The Show and the News and Real Life Go On

An otherwise successful opening to the annual local Gridiron Show was marred by a family medical emergency that occurred just afterwards, and instead of drinking it up with our fellow cast members we spent the remainder of Thursday night and the first two hours of this morning in a nearby hospital.
So far as we can tell from the doctors’ carefully worded statements, things will likely turn out just fine, although our beloved Dad wound up spending the night in the hospital for a night of observation. At his stubborn insistence we took our beloved Mom home and then returned to headquarters for a glance at the news, hoping to keep our years-long writing streak intact with at least a brief post.
The lately essential Washington Post’s web site was filled with the usual depressing news. China has escalated its recent trade war with America, although this time the stock markets didn’t seem to mind. During a campaign stop in West Virginia President Donald Trump literally tossed out the carefully worded script that had been prepared for him, complaining that he found it “boring,” and instead went on one of his usual stream-of-consciousness rants full of taunts against his perceived enemies and plenty of outright falsehoods. There was also an interesting piece about the final statements of some recently ousted Trump administration officials, and their all-too-credible accounts of Trump’s chaotic management style.
At the bottom of the page we found the most depressing report, that Kevin Williamson has been fired from The Atlantic Magazine after just one column. If you’re not familiar with the name, Williamson has a long history in newspapers and magazines and was most recently a prominent columnist for The National Review, where he frequently annoyed many of that venerable conservative journal’s readers with his principled conservative Never Trump stance and by advocating the same tough-love solutions for the white underclass that conservatives have always advocated for the black underclass, and as far as we’re concerned he’s the best political polemicist of the day, our own formidable selves notwithstanding.
Although Williamson’s principled conservatism had so annoyed National Review’s Trump-loving readers, his hiring by The Atlantic outraged it’s more stridently liberal readers.
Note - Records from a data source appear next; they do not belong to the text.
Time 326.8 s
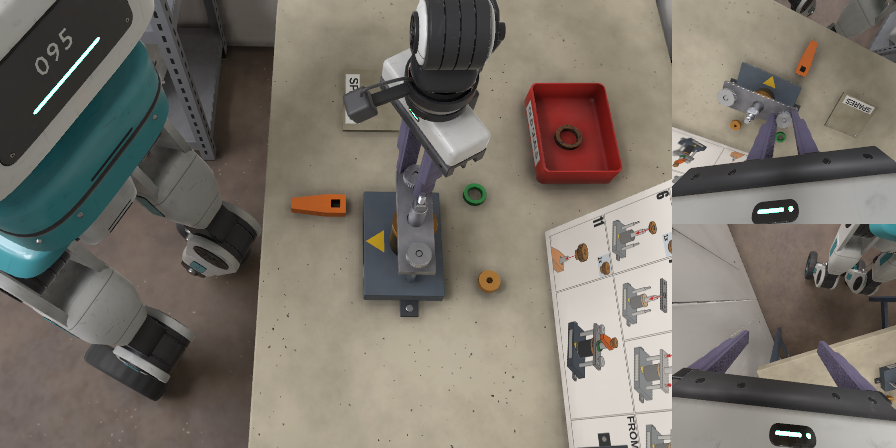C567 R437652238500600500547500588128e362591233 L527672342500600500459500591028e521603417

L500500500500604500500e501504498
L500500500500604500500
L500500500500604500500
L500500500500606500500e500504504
As the oldest and most venerable monthly magazine in The Atlantic has published influential and widely anthologized essays by still-famous writers on both the left and the right over it’s more than 150 distinguished years, under the leadership of legendary editors from both sides of the political spectrum, and Williamson’s keen analysis and elegant writing is well worthy of that august tradition, but of course there were angry e-mails and “tweets” and some attention paid by more traditional media.
These days, liberals are no more interested in reading keen analysis and elegant writing from some damned conservative than conservatives are in reading any keen analysis and elegant writing from some damned liberal.
Eventually Williamson’s critics came up with some off-the-cuff and not all written-down comments three years ago on a couple of internet “podcasts.” Like most conservatives and a large chunk of the country at large, Williamson has moral objections to the practice of abortion, based on his widely-held belief that human life is sacred and begins at the moment of conception. In those unearthed “podcasts,” Williamson took this belief to its extreme but logical conclusion that the law should therefore consider abortion murder, and despite his his usually carefully considered writing he conversationally used some controversial language about hangings.
Despite our own moral objections to the practice of abortion, this is taking things further than we’re comfortable with, and many conservatives agree, and so does the biggest chunk of the population at large, including all those outraged liberals who have some equally extreme ideas of their own about abortion and the sanctity of life, so of course it was too much for the venerable Atlantic. We can hardly blame the magazine, given the current political climate, but it does seem a damn shame.
At the end of a long, long day we expect that such a formidable writer as Williamson will land on his feet, and that such a formidable fellow as our beloved Dad will do the same. Until next Monday, you beloved readers, we expect the news will continue, and the show must go on, so we wish everyone the best.